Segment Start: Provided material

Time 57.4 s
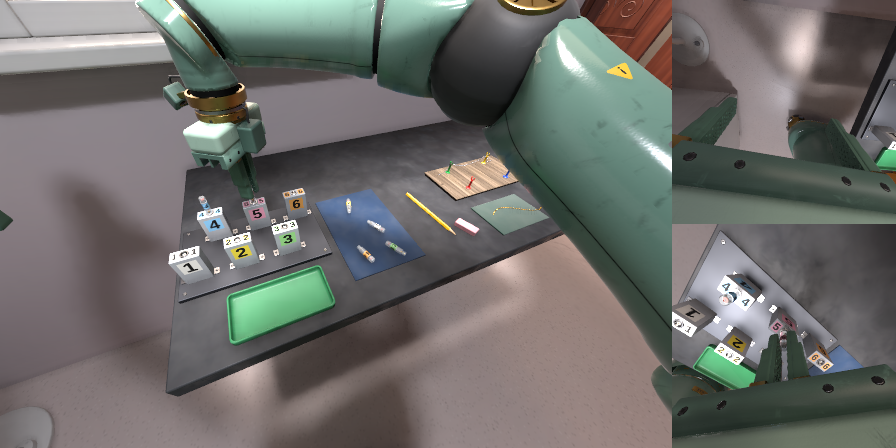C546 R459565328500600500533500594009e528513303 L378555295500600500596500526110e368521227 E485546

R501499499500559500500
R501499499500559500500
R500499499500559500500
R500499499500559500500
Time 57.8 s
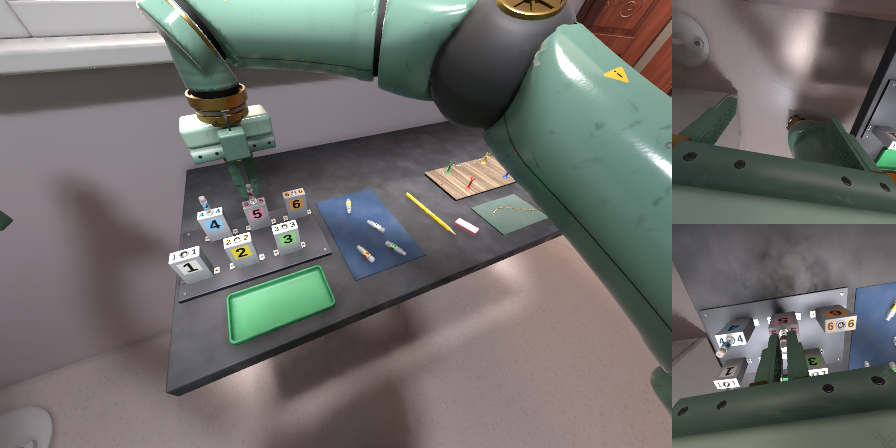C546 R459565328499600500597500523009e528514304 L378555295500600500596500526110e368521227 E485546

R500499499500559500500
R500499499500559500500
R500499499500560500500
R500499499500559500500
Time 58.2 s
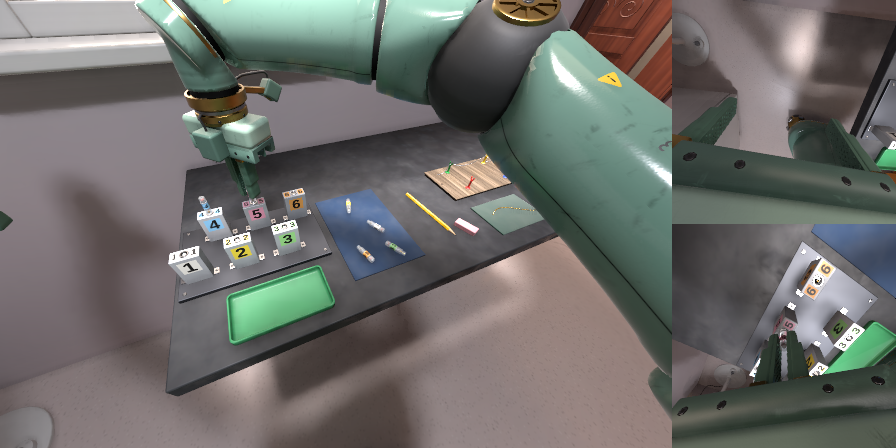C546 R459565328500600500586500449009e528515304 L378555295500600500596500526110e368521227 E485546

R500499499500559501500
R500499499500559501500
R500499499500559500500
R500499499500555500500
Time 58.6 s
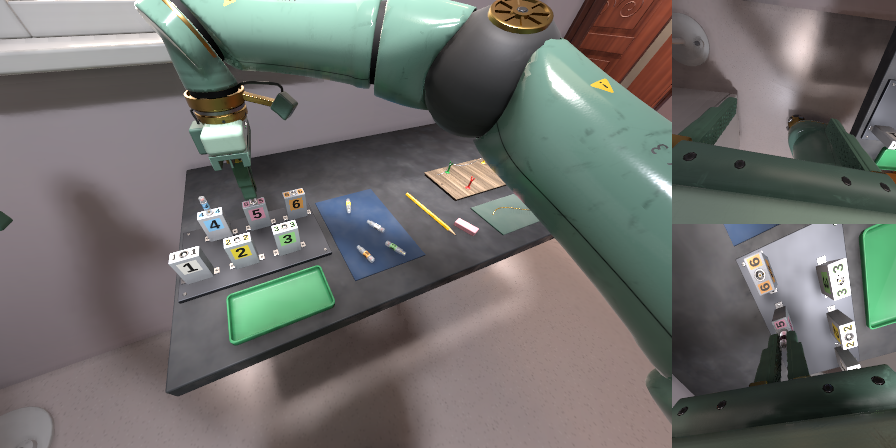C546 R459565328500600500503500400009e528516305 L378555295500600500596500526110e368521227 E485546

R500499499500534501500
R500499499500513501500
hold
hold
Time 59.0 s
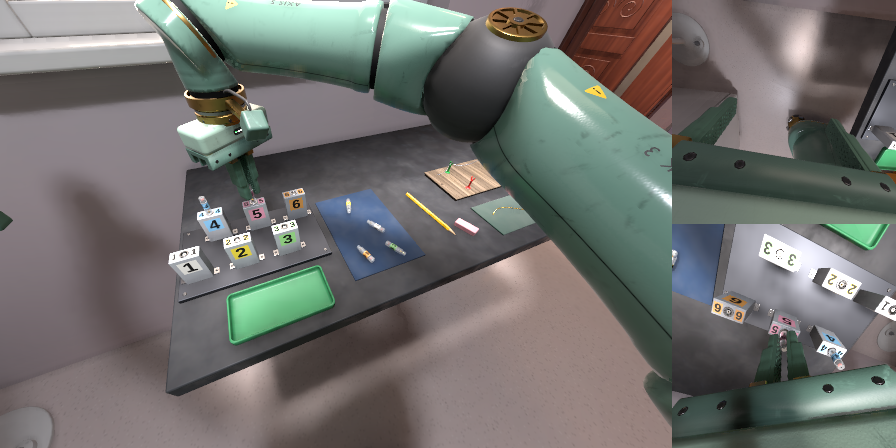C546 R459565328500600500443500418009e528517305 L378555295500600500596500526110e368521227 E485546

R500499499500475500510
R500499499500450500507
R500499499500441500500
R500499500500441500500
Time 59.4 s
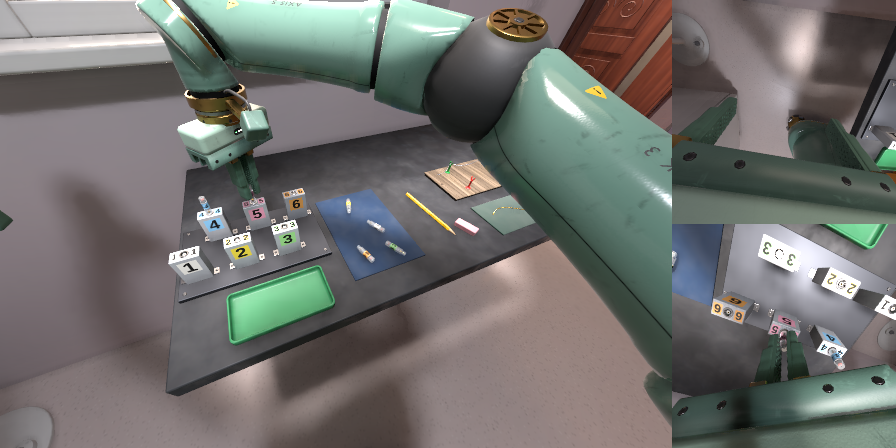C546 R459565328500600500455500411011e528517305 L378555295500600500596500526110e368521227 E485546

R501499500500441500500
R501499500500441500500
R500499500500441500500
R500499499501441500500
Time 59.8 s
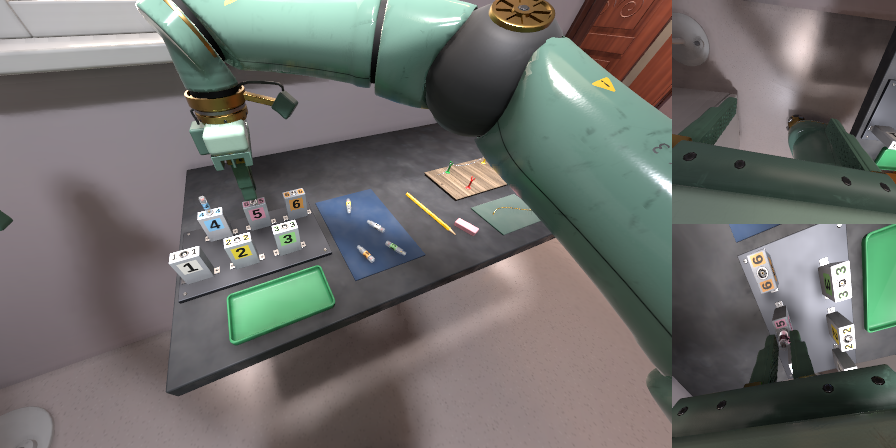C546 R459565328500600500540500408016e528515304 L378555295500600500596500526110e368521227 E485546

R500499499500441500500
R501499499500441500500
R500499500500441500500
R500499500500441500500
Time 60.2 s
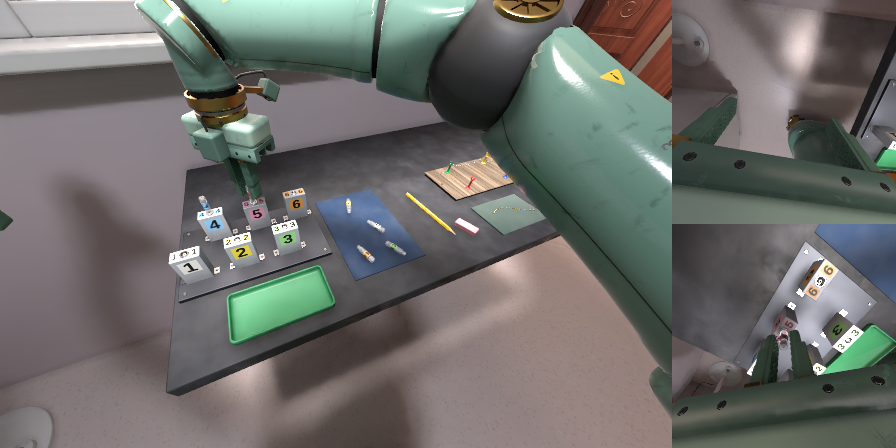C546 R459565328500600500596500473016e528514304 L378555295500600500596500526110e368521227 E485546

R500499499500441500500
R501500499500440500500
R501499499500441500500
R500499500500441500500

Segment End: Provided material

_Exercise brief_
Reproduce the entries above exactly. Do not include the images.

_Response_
Time 57.4 s
C546 R459565328500600500533500594009e528513303 L378555295500600500596500526110e368521227 E485546

R501499499500559500500
R501499499500559500500
R500499499500559500500
R500499499500559500500
Time 57.8 s
C546 R459565328499600500597500523009e528514304 L378555295500600500596500526110e368521227 E485546

R500499499500559500500
R500499499500559500500
R500499499500560500500
R500499499500559500500
Time 58.2 s
C546 R459565328500600500586500449009e528515304 L378555295500600500596500526110e368521227 E485546

R500499499500559501500
R500499499500559501500
R500499499500559500500
R500499499500555500500
Time 58.6 s
C546 R459565328500600500503500400009e528516305 L378555295500600500596500526110e368521227 E485546

R500499499500534501500
R500499499500513501500
hold
hold
Time 59.0 s
C546 R459565328500600500443500418009e528517305 L378555295500600500596500526110e368521227 E485546

R500499499500475500510
R500499499500450500507
R500499499500441500500
R500499500500441500500
Time 59.4 s
C546 R459565328500600500455500411011e528517305 L378555295500600500596500526110e368521227 E485546

R501499500500441500500
R501499500500441500500
R500499500500441500500
R500499499501441500500
Time 59.8 s
C546 R459565328500600500540500408016e528515304 L378555295500600500596500526110e368521227 E485546

R500499499500441500500
R501499499500441500500
R500499500500441500500
R500499500500441500500
Time 60.2 s
C546 R459565328500600500596500473016e528514304 L378555295500600500596500526110e368521227 E485546

R500499499500441500500
R501500499500440500500
R501499499500441500500
R500499500500441500500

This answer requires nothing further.